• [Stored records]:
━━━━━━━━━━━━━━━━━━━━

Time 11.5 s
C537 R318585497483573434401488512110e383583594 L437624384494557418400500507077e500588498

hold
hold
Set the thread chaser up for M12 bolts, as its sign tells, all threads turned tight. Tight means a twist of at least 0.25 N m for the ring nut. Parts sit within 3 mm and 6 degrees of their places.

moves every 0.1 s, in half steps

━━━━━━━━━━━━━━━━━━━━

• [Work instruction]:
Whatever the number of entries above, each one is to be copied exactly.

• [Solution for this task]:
Time 11.5 s
C537 R318585497483573434401488512110e383583594 L437624384494557418400500507077e500588498

hold
hold
Set the thread chaser up for M12 bolts, as its sign tells, all threads turned tight. Tight means a twist of at least 0.25 N m for the ring nut. Parts sit within 3 mm and 6 degrees of their places.

moves every 0.1 s, in half steps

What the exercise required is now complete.